March 28, 2005

A Savory Rant

It appears I'm not the only person who shouts at the radio. Language Hat has a good pointer to Geoff Pullum's rant about an NPR interview with James Cochran:

But for the most part it is a mystery why linguistic subject matter is treated so differently from other material in which science has been interested; it baffles all of us here at Language Log Plaza. Imagine if an amateur wrote a book on ecology (How Now Brown Cow: A Little Book of Threatened Animals) and said that mice have "practically become extinct" in America. Would the interviewer listen credulously and politely as the nutball pothered on, not even alluding to any evidence for the absurd claim?

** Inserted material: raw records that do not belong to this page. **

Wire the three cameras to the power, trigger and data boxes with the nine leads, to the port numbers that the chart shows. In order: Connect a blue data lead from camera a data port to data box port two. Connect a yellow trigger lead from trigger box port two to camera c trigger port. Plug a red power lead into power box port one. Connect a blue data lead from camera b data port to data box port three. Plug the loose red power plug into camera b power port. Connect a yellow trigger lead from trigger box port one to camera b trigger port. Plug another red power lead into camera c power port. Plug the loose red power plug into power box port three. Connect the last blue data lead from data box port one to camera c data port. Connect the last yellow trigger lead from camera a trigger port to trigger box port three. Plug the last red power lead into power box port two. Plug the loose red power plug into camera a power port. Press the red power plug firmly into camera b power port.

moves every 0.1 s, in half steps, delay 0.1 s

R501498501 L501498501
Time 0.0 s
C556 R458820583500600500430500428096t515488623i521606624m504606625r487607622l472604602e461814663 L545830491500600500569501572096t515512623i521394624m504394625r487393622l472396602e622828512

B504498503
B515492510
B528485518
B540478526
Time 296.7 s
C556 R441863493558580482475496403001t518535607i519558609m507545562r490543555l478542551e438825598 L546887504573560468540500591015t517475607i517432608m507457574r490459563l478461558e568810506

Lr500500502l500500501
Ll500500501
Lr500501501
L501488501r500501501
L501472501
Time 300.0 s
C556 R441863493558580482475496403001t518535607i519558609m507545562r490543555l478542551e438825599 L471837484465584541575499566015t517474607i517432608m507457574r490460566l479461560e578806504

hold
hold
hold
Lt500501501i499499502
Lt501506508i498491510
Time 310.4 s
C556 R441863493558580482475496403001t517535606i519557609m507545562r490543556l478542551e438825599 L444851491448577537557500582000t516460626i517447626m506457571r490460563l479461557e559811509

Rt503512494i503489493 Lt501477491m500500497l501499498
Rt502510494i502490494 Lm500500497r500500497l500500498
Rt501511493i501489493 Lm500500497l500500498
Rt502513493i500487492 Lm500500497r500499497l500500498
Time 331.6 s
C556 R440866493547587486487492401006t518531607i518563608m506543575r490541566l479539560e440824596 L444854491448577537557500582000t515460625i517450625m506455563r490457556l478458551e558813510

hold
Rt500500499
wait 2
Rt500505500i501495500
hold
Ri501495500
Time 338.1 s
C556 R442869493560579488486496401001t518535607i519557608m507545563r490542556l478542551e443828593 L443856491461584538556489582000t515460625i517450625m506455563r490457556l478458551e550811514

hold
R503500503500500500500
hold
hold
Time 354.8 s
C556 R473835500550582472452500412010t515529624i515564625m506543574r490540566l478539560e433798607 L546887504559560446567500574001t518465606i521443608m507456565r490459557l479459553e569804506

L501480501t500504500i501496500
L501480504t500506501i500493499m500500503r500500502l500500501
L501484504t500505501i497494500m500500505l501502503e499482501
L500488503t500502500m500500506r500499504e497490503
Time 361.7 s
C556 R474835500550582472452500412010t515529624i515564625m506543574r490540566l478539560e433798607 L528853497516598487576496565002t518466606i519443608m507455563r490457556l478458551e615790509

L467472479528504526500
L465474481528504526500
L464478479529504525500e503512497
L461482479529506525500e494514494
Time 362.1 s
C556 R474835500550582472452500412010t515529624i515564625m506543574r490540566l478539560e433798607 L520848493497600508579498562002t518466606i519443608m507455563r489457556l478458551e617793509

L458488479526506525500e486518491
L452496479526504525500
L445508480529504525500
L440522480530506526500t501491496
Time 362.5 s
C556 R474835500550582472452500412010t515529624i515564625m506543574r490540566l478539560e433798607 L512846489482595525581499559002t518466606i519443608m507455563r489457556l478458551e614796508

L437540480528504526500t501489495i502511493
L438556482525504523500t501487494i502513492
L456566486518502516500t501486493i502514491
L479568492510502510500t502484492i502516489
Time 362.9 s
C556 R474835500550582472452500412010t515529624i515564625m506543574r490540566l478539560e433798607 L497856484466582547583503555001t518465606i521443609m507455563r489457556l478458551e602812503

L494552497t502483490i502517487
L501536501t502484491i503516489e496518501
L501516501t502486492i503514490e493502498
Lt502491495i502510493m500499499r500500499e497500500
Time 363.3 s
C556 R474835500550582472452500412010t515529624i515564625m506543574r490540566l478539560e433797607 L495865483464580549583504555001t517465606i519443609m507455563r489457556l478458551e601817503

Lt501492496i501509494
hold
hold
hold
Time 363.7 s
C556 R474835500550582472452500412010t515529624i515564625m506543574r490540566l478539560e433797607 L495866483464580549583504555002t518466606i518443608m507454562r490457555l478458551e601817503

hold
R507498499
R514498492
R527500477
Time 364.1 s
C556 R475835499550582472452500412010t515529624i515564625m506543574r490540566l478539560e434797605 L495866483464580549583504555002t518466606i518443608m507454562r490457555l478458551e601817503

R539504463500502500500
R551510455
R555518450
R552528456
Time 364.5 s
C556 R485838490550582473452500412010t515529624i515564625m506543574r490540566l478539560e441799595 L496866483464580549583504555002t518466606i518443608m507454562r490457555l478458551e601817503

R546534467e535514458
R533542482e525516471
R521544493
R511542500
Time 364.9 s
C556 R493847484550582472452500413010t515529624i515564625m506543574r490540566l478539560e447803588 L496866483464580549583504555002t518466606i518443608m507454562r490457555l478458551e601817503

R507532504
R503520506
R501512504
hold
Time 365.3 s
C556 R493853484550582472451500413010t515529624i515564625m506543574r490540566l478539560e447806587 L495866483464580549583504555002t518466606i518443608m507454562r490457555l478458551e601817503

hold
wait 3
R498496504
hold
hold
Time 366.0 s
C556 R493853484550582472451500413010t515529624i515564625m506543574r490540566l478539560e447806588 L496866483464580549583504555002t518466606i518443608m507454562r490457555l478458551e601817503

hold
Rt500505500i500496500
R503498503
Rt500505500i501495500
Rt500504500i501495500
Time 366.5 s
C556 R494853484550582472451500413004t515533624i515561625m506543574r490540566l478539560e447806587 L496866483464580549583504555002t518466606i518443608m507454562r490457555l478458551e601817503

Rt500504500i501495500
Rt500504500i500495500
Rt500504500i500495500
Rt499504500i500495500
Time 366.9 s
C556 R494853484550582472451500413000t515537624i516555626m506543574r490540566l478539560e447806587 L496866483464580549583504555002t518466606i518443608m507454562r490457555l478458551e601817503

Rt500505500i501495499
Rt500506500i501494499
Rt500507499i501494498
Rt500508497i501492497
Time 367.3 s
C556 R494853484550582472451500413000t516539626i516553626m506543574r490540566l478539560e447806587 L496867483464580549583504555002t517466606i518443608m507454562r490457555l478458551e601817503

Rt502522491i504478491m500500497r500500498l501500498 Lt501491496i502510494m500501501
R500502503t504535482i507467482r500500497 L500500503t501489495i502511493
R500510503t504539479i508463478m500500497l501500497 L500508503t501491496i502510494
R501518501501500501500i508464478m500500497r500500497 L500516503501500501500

Posted by Ben Brumfield at March 28, 2005 03:33 PM
Comments

"Did he really say (possibly my ears hadn't quite woken up) that the modal verb form might was being eliminated in favor of may and "has practically disappeared from the language"?"

Could the interviewee have been referring to spoken English in particular? I have no idea - and he still may, erm, might, be wrong anyway - but there are as of course you know significant differences between the written and spoken vernaculars.

Posted by: Alan Allport at March 29, 2005 04:12 AM

Could the interviewee have been referring to spoken English in particular?

Maybe, but I can't be bothered to listen to the actual interview. That might dispel the much more satisfying notion that the interviewee is "a mendacious pontificating old windbag."